Ketua Pelaksana Ahmad Robiansyah (Robin) menegaskan, bahwa Turnamen ini dirancang sebagai instrumen pembinaan pemain usia dini dan pemetaan talenta muda.

“Kami ingin menjadikan kompetisi ini sebagai laboratorium pembinaan, sekaligus mekanisme seleksi untuk menemukan pemain potensial yang mampu bersaing di tingkat kota hingga nasional”, ucap Robin, Selasa (30/9/2025).

Dalam kesempatan yang sama, Ketua Katar Cipayung Jaya Taufik Rahman menambahkan, bahwa agenda ini tidak hanya berorientasi pada aspek olahraga, tetapi juga memiliki fungsi ekonomi, karena Panitia menyiapkan zona dagang di sekitar lapangan bagi pelaku UMKM, pedagang kaki lima, dan sektor informal lainnya untuk beraktivitas selama pertandingan.

“Olahraga memiliki daya ungkit ekonomi lokal. Turnamen ini diharapkan menciptakan efek ganda yaitu : hiburan publik sekaligus perputaran ekonomi yang memberi manfaat langsung bagi warga”, tegas Taufik, menyoroti dimensi pembangunan sosial yang melekat pada kegiatan tersebut.

Selain menjadi ajang hiburan dan ekonomi, Turnamen ini juga menjadi bagian dari proyeksi pembinaan menuju Piala Soeratin 2026. Fokus diarahkan pada penguatan tim Remaja Cipayung Jaya (RCJ FC), klub anggota Askot PSSI Depok, yang diproyeksikan tampil kompetitif pada kejuaraan nasional kelompok usia tersebut.

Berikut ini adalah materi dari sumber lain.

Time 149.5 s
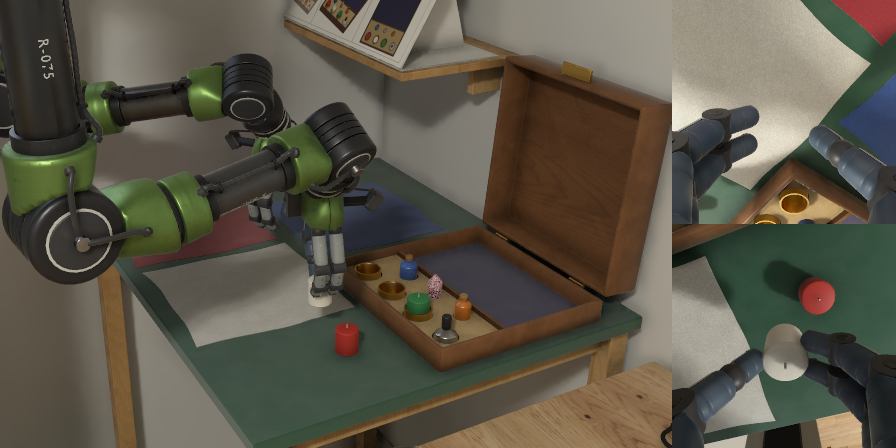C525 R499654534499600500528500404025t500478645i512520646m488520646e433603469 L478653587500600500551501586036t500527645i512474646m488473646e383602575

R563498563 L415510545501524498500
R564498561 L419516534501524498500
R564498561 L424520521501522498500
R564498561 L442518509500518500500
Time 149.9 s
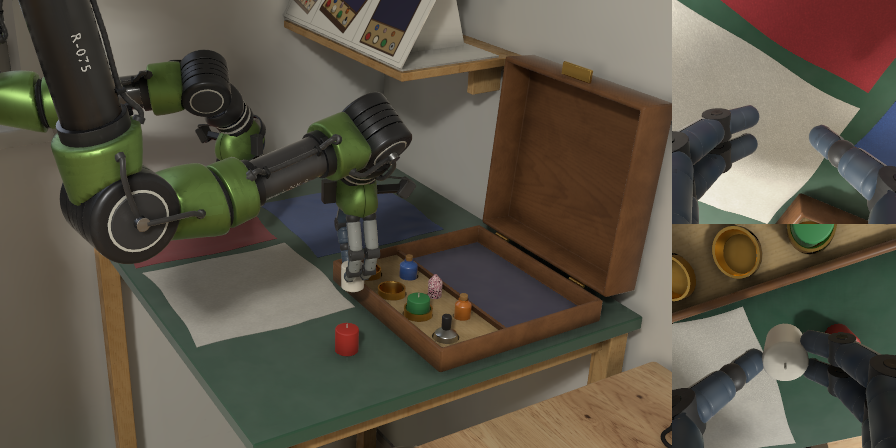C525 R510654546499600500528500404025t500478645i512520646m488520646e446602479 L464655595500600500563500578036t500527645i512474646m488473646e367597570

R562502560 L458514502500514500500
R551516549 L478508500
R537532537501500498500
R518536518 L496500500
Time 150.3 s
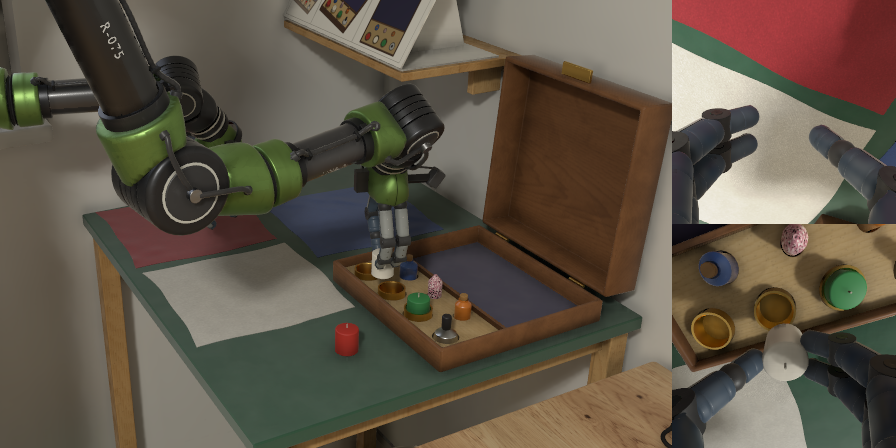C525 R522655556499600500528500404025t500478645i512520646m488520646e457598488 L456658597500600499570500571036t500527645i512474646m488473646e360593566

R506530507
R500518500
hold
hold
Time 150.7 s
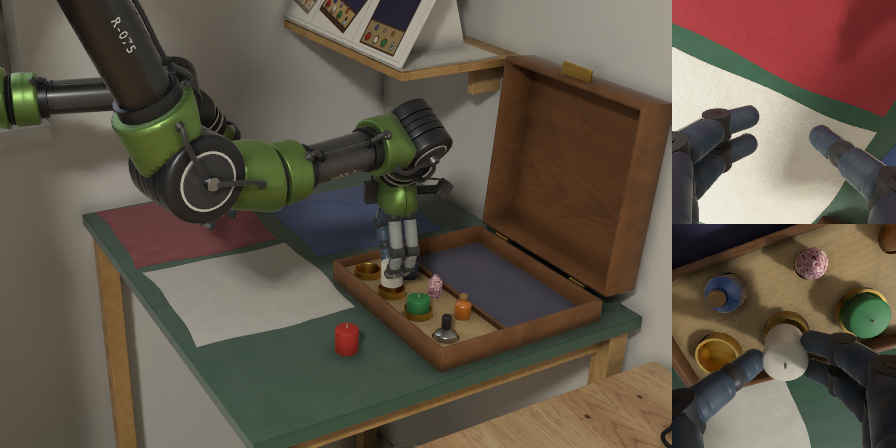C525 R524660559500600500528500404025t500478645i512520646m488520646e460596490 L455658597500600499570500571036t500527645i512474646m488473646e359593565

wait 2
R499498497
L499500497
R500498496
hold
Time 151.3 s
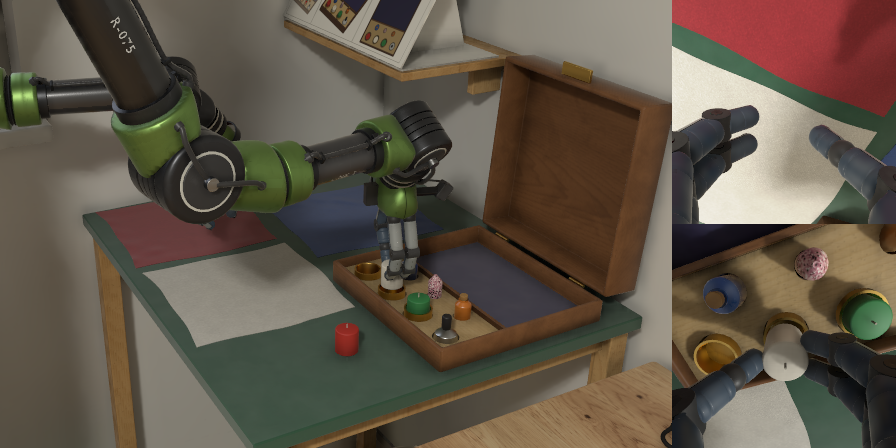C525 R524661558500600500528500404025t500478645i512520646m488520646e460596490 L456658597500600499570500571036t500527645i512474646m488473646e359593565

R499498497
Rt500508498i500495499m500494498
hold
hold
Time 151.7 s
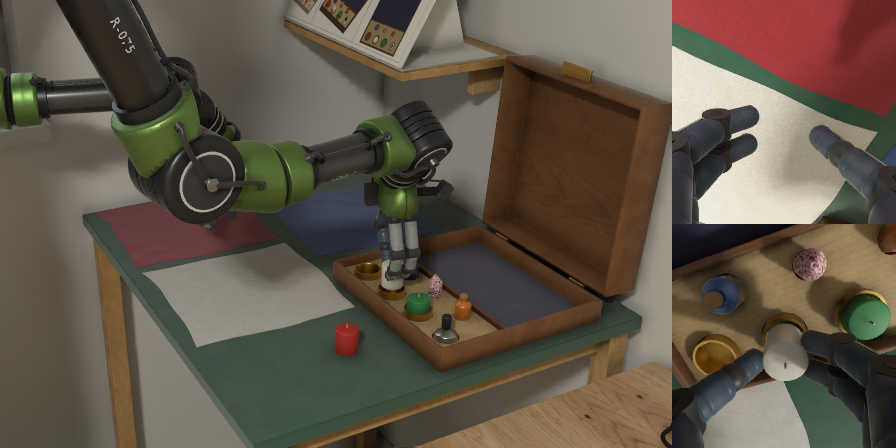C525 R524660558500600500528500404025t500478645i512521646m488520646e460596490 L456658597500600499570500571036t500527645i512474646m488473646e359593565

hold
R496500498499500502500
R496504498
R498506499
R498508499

Robin menilai, bahwa model kompetisi terbuka dengan durasi panjang akan memacu atmosfer persaingan sehat, mengasah mental bertanding, dan memperkaya pengalaman pemain.

“Turnamen ini menjadi pijakan strategis bagi RCJ FC dalam membentuk tim yang solid dan berkarakter”, terangnya.

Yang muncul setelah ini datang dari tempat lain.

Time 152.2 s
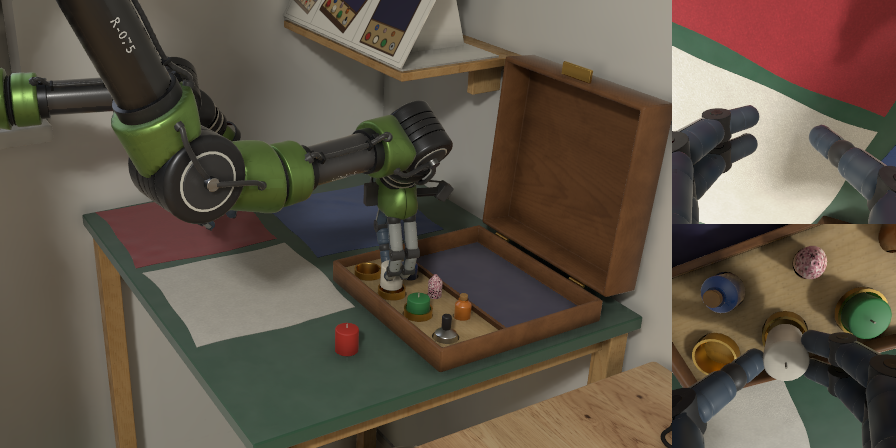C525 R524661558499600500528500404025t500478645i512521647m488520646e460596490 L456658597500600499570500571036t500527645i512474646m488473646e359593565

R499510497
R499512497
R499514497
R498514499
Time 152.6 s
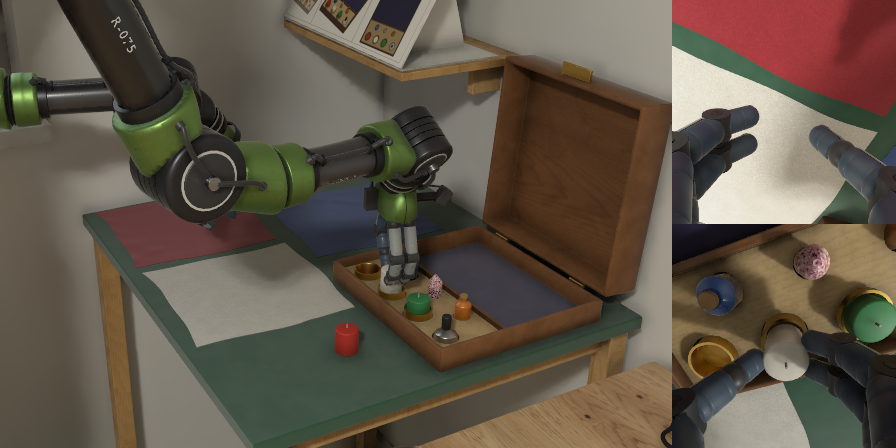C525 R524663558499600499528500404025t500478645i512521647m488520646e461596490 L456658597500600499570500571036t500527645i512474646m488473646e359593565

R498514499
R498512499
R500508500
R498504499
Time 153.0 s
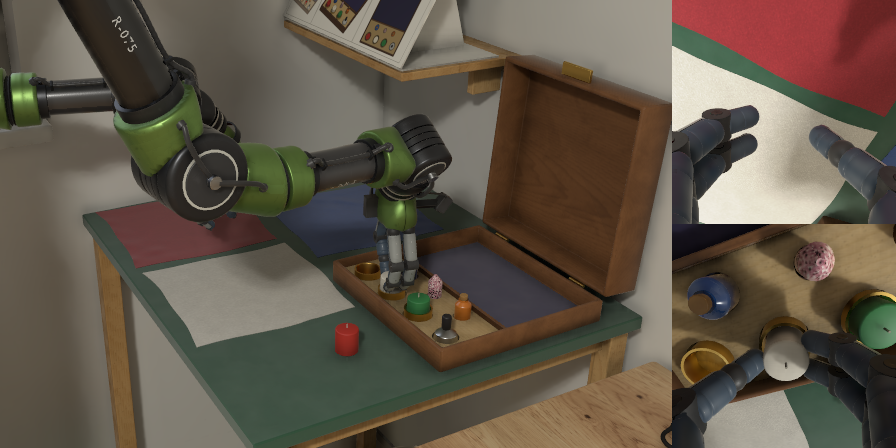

Sementara itu, Disporyata Kota Depok menyatakan dukungan penuh, dan menilai bahwa Turnamen ini sebagai sarana penting dalam ekosistem pembinaan atlet usia muda. Kegiatan serupa dinilai efektif menjaring bibit pesepak bola dari akar rumput yang kelak dapat mengisi kebutuhan tim kota maupun provinsi.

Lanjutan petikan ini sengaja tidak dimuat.